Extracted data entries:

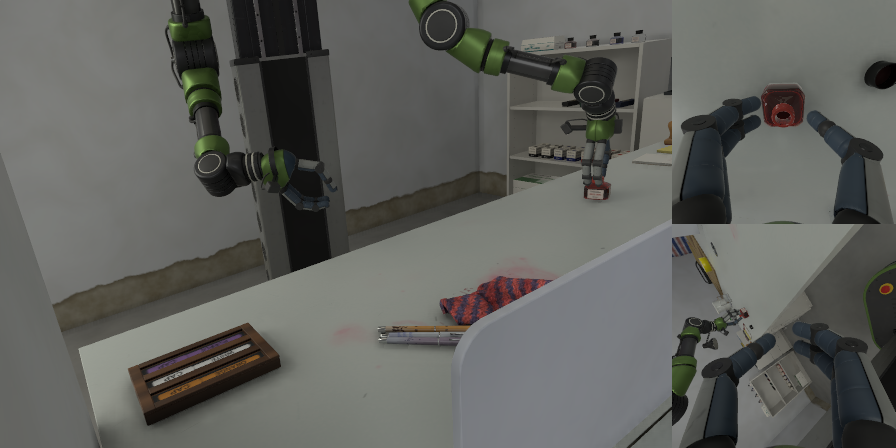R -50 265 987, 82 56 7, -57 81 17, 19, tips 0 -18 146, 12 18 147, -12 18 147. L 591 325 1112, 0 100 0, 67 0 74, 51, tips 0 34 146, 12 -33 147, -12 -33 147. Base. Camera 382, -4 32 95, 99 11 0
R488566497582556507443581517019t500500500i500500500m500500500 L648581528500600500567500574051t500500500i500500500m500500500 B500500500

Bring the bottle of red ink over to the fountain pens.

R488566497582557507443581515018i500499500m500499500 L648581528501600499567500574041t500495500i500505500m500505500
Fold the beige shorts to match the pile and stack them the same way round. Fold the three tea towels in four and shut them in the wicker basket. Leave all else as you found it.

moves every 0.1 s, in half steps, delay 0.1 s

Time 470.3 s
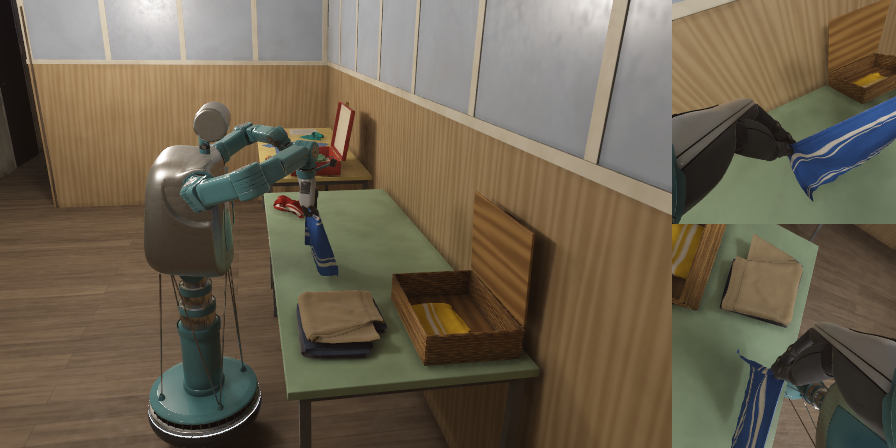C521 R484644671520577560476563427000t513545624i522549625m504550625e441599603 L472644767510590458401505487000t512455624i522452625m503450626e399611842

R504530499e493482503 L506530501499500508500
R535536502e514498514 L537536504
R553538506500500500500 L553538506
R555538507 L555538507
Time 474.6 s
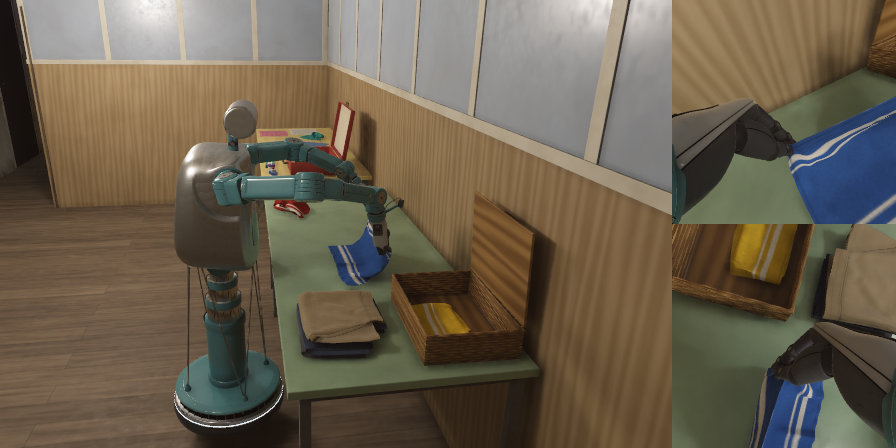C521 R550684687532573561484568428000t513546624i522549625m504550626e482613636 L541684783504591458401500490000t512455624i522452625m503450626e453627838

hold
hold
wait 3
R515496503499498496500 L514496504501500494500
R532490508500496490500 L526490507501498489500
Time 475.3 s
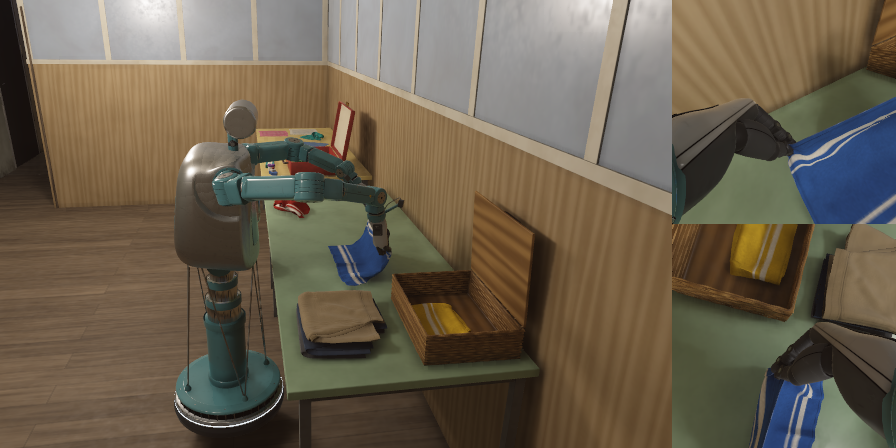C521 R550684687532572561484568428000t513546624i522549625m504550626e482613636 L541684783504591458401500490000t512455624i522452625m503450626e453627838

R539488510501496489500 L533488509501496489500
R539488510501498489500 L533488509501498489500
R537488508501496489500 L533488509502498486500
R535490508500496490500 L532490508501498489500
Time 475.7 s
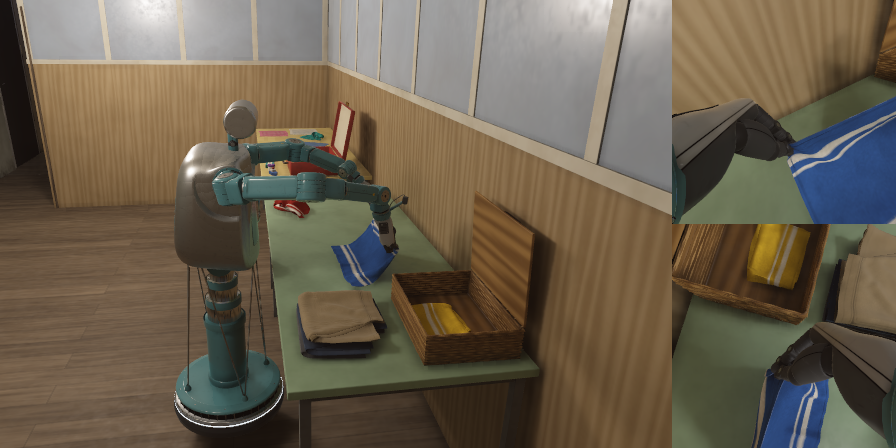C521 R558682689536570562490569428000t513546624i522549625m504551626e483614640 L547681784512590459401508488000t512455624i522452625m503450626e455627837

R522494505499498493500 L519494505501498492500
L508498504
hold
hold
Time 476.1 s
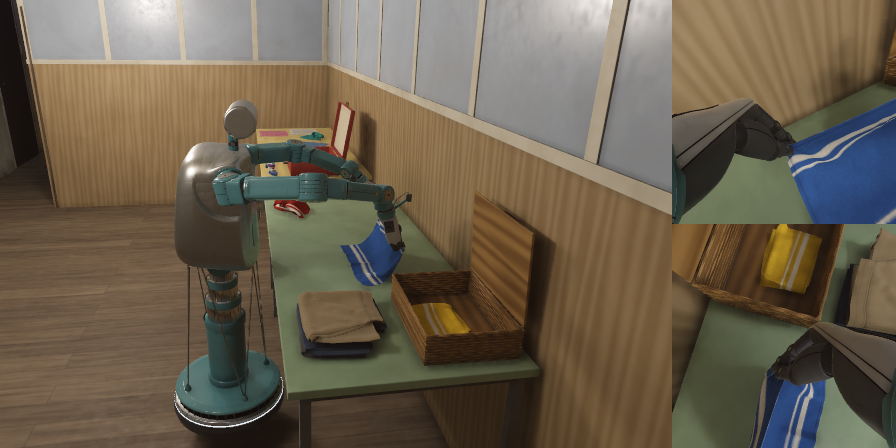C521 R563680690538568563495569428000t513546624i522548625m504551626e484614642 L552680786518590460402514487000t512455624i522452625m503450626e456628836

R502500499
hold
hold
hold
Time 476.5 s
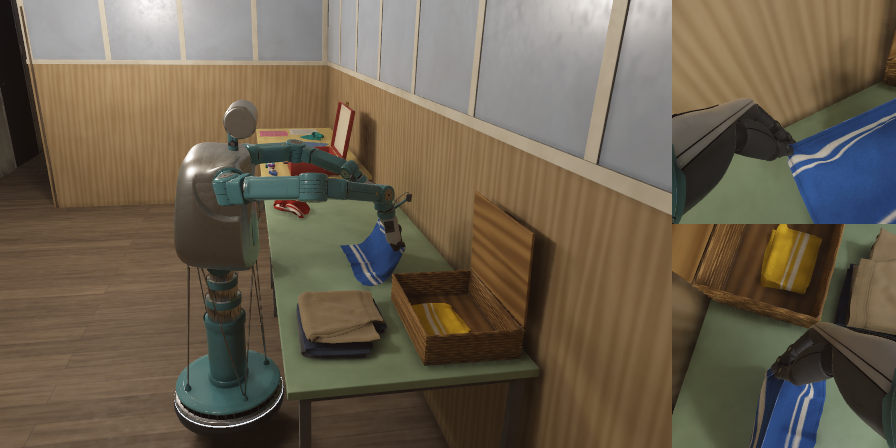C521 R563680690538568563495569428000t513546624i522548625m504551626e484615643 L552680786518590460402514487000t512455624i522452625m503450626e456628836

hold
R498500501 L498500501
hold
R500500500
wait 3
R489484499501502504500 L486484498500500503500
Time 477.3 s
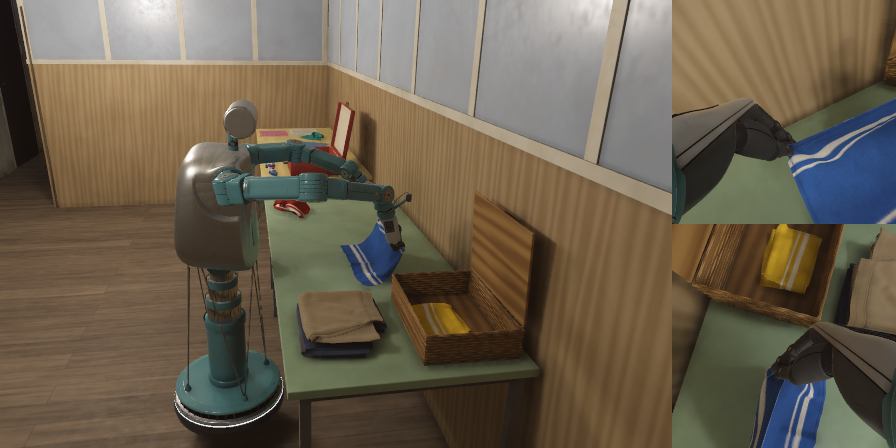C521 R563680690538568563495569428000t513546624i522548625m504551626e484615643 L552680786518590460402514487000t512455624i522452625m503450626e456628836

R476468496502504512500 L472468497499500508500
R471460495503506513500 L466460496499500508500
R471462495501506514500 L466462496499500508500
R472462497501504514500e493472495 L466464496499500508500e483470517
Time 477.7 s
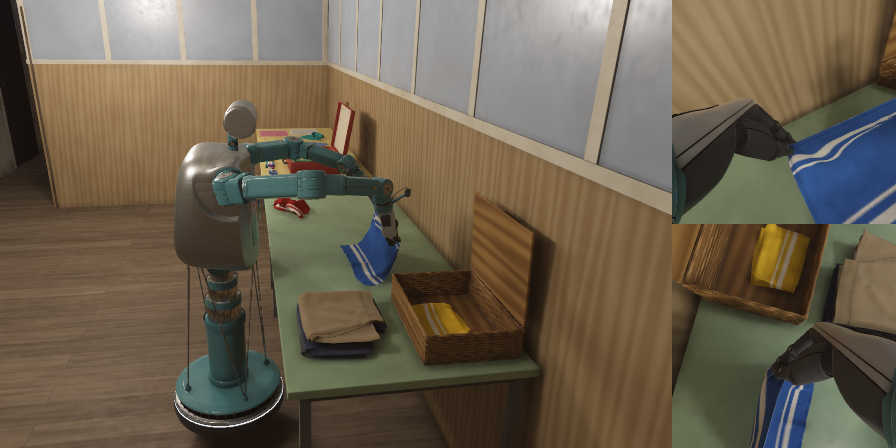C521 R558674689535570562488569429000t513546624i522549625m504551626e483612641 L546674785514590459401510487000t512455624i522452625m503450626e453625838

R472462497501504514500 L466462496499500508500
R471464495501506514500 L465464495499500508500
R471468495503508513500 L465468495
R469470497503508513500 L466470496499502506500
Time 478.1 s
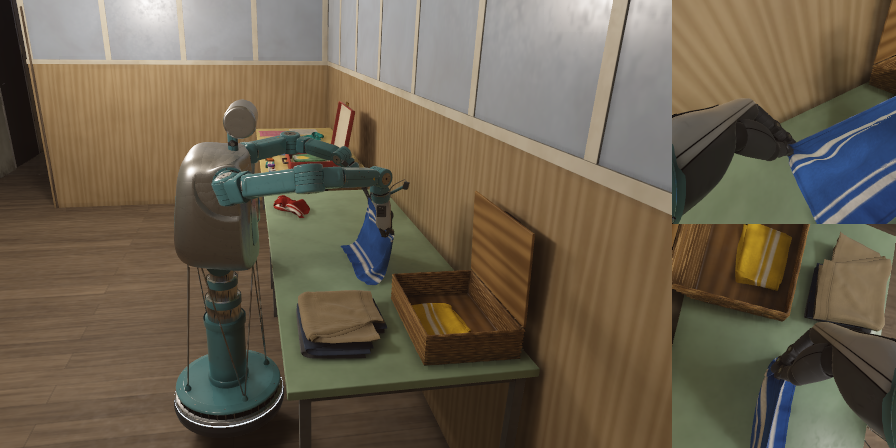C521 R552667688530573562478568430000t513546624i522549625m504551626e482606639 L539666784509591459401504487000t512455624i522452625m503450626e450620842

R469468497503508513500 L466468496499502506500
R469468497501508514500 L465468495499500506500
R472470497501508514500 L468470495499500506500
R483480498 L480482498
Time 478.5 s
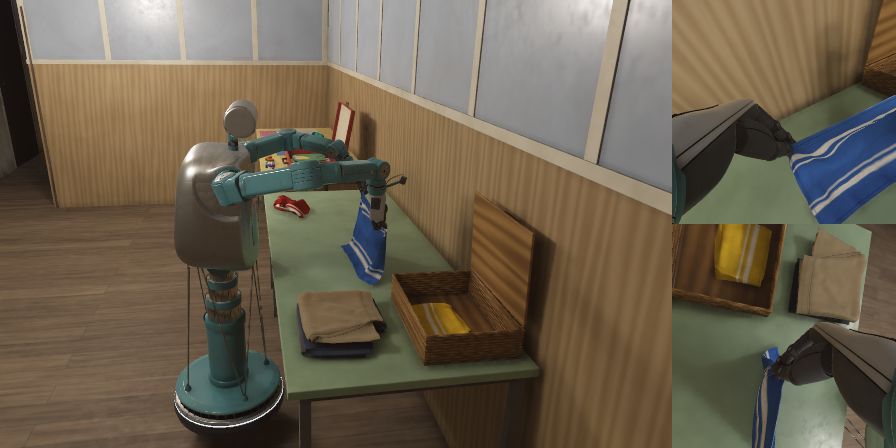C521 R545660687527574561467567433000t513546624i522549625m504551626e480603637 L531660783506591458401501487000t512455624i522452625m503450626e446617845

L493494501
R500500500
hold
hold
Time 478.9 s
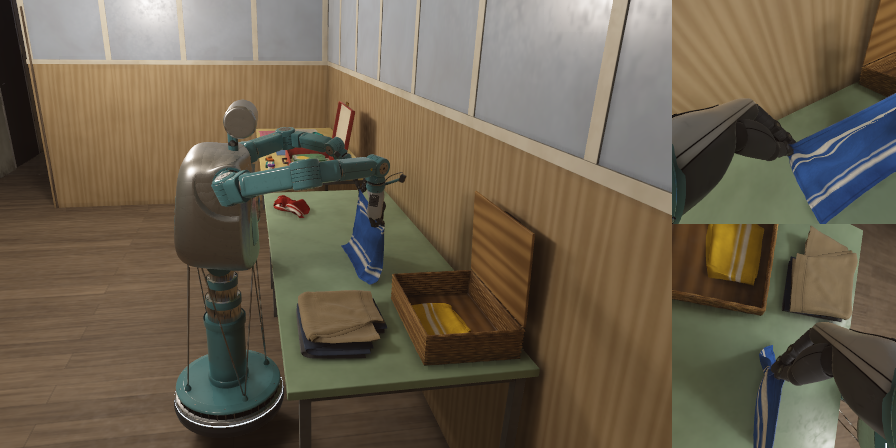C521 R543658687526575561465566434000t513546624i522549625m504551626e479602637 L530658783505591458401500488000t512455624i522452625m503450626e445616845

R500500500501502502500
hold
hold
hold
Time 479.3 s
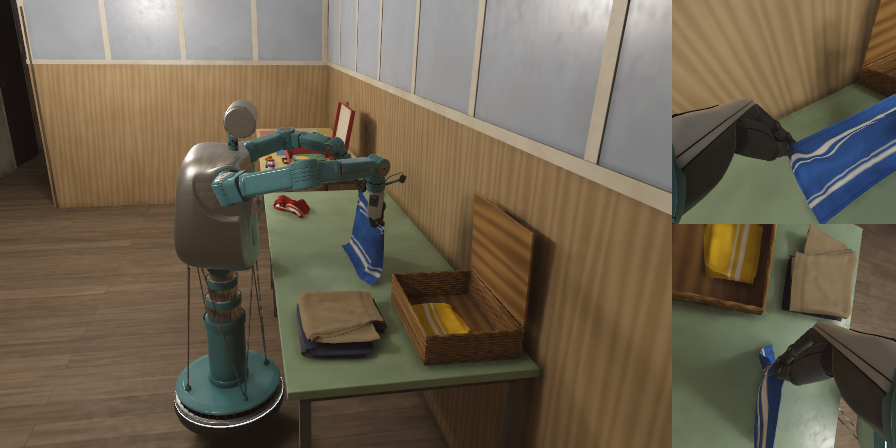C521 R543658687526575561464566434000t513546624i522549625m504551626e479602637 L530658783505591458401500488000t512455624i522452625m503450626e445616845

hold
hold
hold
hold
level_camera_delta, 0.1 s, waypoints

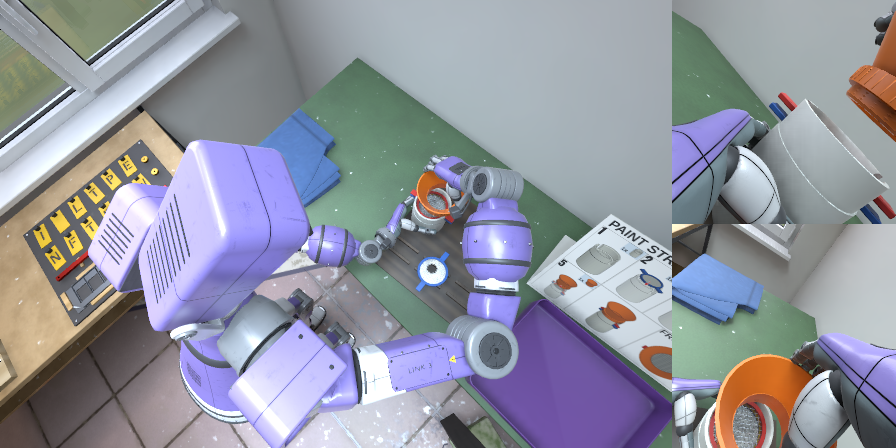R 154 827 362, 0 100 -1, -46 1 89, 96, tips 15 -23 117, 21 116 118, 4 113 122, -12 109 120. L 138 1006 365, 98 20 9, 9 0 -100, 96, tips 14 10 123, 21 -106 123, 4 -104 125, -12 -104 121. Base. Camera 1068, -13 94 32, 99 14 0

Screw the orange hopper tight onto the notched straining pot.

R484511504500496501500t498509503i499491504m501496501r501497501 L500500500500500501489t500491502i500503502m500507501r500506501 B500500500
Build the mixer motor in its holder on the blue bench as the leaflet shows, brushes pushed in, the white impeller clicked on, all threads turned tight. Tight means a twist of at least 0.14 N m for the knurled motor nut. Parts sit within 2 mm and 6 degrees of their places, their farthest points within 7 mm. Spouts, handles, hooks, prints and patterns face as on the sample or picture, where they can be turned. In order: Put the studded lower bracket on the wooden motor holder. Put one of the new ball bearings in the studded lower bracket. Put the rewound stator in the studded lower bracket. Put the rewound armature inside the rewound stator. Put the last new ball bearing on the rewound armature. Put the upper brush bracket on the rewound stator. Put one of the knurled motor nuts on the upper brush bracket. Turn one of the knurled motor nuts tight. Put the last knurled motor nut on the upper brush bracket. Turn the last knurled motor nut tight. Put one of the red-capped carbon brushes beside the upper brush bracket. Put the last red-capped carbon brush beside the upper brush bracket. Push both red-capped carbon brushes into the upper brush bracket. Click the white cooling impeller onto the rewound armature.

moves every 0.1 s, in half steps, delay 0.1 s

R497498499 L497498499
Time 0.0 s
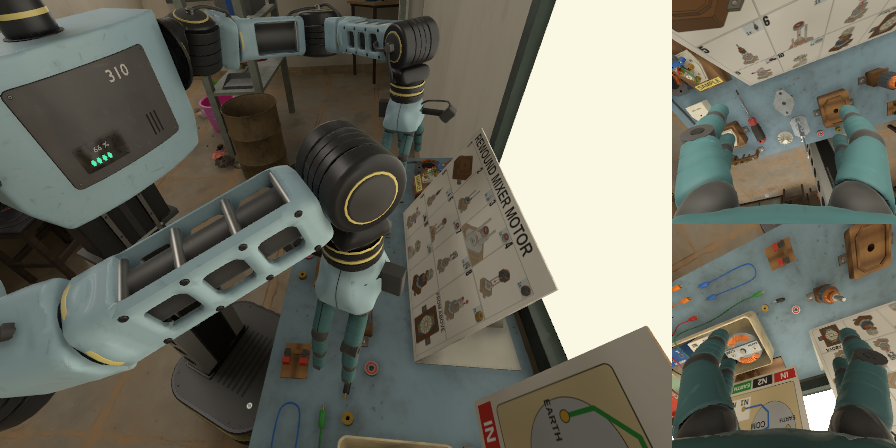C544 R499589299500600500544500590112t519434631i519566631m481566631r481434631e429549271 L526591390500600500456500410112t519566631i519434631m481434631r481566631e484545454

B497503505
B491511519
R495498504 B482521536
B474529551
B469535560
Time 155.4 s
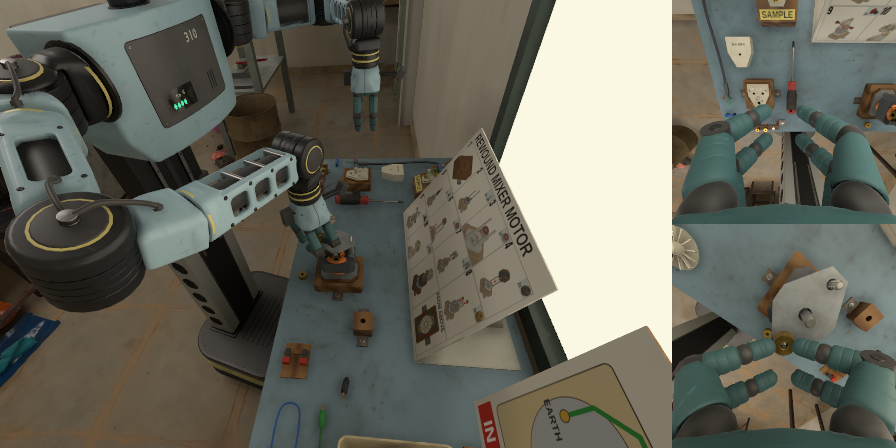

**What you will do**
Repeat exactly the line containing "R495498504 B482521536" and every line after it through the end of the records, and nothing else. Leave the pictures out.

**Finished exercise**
R495498504 B482521536
B474529551
B469535560
Time 155.4 s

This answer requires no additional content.